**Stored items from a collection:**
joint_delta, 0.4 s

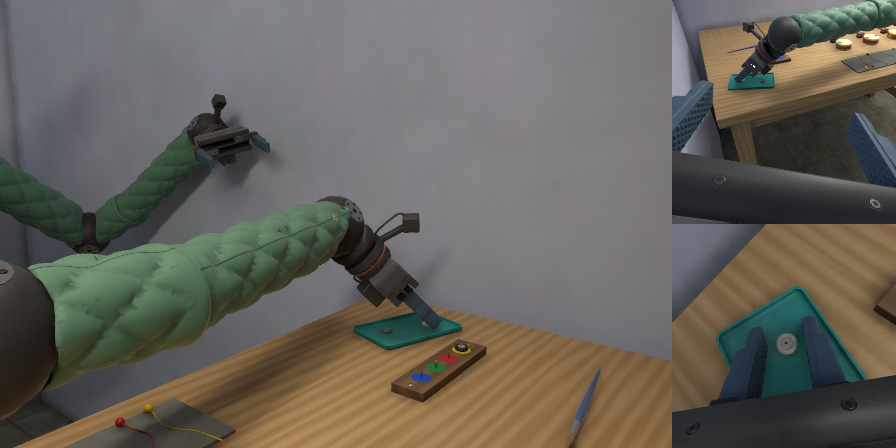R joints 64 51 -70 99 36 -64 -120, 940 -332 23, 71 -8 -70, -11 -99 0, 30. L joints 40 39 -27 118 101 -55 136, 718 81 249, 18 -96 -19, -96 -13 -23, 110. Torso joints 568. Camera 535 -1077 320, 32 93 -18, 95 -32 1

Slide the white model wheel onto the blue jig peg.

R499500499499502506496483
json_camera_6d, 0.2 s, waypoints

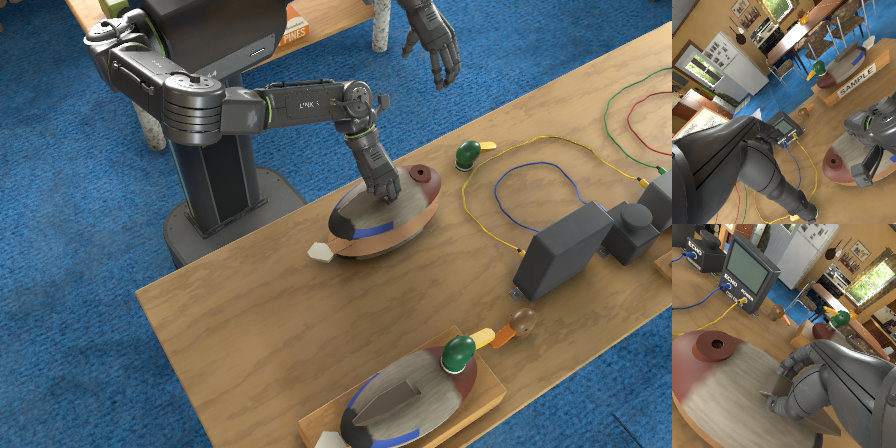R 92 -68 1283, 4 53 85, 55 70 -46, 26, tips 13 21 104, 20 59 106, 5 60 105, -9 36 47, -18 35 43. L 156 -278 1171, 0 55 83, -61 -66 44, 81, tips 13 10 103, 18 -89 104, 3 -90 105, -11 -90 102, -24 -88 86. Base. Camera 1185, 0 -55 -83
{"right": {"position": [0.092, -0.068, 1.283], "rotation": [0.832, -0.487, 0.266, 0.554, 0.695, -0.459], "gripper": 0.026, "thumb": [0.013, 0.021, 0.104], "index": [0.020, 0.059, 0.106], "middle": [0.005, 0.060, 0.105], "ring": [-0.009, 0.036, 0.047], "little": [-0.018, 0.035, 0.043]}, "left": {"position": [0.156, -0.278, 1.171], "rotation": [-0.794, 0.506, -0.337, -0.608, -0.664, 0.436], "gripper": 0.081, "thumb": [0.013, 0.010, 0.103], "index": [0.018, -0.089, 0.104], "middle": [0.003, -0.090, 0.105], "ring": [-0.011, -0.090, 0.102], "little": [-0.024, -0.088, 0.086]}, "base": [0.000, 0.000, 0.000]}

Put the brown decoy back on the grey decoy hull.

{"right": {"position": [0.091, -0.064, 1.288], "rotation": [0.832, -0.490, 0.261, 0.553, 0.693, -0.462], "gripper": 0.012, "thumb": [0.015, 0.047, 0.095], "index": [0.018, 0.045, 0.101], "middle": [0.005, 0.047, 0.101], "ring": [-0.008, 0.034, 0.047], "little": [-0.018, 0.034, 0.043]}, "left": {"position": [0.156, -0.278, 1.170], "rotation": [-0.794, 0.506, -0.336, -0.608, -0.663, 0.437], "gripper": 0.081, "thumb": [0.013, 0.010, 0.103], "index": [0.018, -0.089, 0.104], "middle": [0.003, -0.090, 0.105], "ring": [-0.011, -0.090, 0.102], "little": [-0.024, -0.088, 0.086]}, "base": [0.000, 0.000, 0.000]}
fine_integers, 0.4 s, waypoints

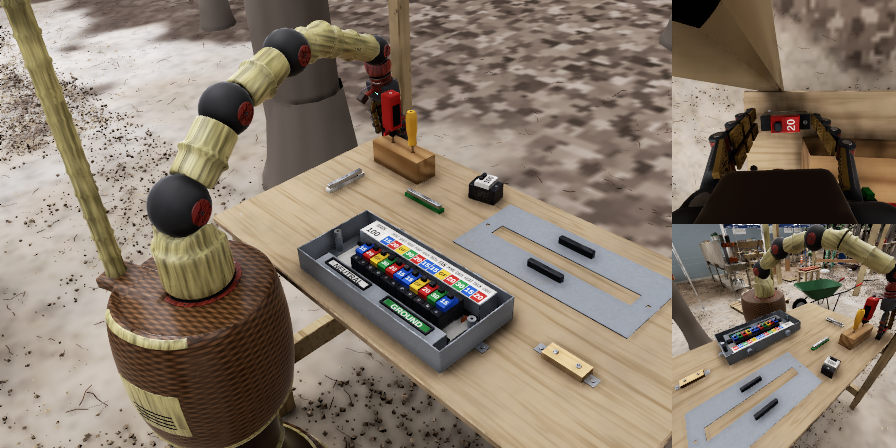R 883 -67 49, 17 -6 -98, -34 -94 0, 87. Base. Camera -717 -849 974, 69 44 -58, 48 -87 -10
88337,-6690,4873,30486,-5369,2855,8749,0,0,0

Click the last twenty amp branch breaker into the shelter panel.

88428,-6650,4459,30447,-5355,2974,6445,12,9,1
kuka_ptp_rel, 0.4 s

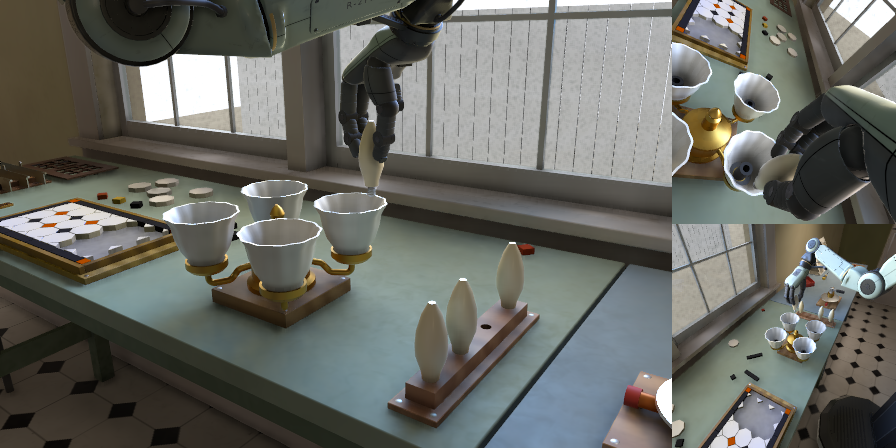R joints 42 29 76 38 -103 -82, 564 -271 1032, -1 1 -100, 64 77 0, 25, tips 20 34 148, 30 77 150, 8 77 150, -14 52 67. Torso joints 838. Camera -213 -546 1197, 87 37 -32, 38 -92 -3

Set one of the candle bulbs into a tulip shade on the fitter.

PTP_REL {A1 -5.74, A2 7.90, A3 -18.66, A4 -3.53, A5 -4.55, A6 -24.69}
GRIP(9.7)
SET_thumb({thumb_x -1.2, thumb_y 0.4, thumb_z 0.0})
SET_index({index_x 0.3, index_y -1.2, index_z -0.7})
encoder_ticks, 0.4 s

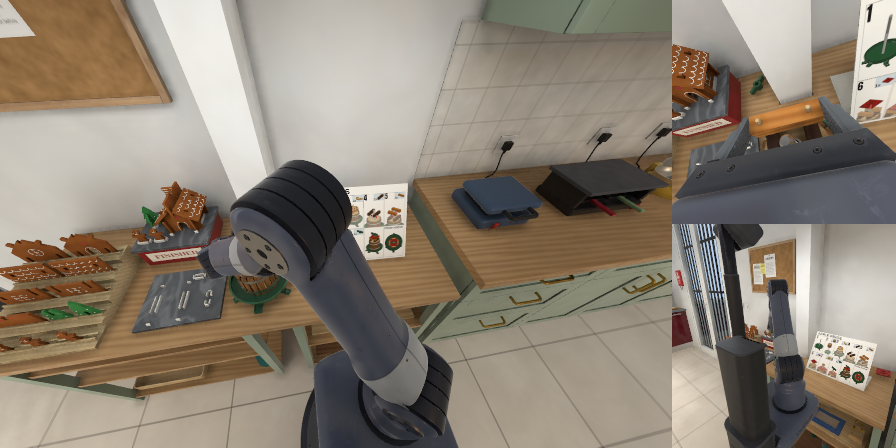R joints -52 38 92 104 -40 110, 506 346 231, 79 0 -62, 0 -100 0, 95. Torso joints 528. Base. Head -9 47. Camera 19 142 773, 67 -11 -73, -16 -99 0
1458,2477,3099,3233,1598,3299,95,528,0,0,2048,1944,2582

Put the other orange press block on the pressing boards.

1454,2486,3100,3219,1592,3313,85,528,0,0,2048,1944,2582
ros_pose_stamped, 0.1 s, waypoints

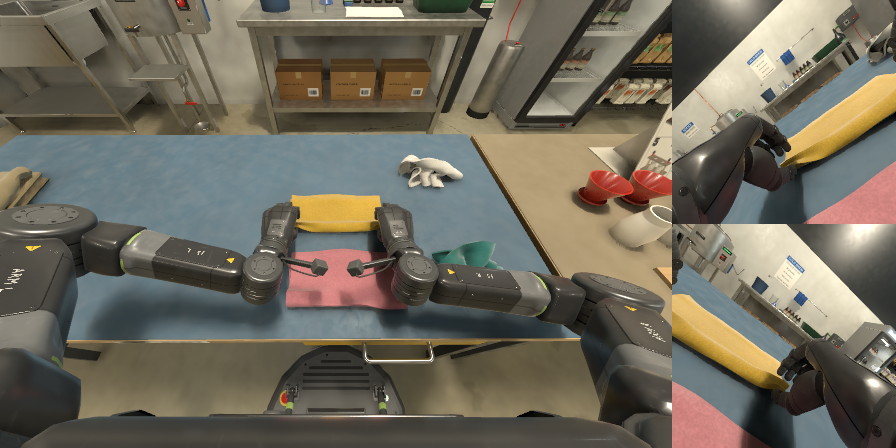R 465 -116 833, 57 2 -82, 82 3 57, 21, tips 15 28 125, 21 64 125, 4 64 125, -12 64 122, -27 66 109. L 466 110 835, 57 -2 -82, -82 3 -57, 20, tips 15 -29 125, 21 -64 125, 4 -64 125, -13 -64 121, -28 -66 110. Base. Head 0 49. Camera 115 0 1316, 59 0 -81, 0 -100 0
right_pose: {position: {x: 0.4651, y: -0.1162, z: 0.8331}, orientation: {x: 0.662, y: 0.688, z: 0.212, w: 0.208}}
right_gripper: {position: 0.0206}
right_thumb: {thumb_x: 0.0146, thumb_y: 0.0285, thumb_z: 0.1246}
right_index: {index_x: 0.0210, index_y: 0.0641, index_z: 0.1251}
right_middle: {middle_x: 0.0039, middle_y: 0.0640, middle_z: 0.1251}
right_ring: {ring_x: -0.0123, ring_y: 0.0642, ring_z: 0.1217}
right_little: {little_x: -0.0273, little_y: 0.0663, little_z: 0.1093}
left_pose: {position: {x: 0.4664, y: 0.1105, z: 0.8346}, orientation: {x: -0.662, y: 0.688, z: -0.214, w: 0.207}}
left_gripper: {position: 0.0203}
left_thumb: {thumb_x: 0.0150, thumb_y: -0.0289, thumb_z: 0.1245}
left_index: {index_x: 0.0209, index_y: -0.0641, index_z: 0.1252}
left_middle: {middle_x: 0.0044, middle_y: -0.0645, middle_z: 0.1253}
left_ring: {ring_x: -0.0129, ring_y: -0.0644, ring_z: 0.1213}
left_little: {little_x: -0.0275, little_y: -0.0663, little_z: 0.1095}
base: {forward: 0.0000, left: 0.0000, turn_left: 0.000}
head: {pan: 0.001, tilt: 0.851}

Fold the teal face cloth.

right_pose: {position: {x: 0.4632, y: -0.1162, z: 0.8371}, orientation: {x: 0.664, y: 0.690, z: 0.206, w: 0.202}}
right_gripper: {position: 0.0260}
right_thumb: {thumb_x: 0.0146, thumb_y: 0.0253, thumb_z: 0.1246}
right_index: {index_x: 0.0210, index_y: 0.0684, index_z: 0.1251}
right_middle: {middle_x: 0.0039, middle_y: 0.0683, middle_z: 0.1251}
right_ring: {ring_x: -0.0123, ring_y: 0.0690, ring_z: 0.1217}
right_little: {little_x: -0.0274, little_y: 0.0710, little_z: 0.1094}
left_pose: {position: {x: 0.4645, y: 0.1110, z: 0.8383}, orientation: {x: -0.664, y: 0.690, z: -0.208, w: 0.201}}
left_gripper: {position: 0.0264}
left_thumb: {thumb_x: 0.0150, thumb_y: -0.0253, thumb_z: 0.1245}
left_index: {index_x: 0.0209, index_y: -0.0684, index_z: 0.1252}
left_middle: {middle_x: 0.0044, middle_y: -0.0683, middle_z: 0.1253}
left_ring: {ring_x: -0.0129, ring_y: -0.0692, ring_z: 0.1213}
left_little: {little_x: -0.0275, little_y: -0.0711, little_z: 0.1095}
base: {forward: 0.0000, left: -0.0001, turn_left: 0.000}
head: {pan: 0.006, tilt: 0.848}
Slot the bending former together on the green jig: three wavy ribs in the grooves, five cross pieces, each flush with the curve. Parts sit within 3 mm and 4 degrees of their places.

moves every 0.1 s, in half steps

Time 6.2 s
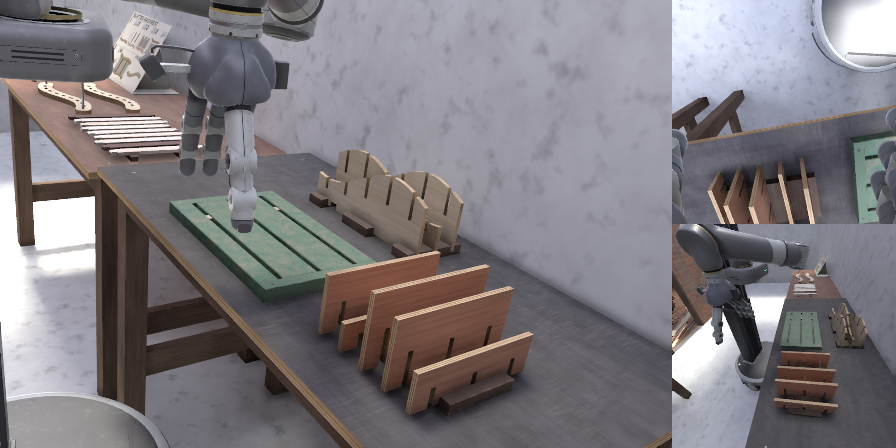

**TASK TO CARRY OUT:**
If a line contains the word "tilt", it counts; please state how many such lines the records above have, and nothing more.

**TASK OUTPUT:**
2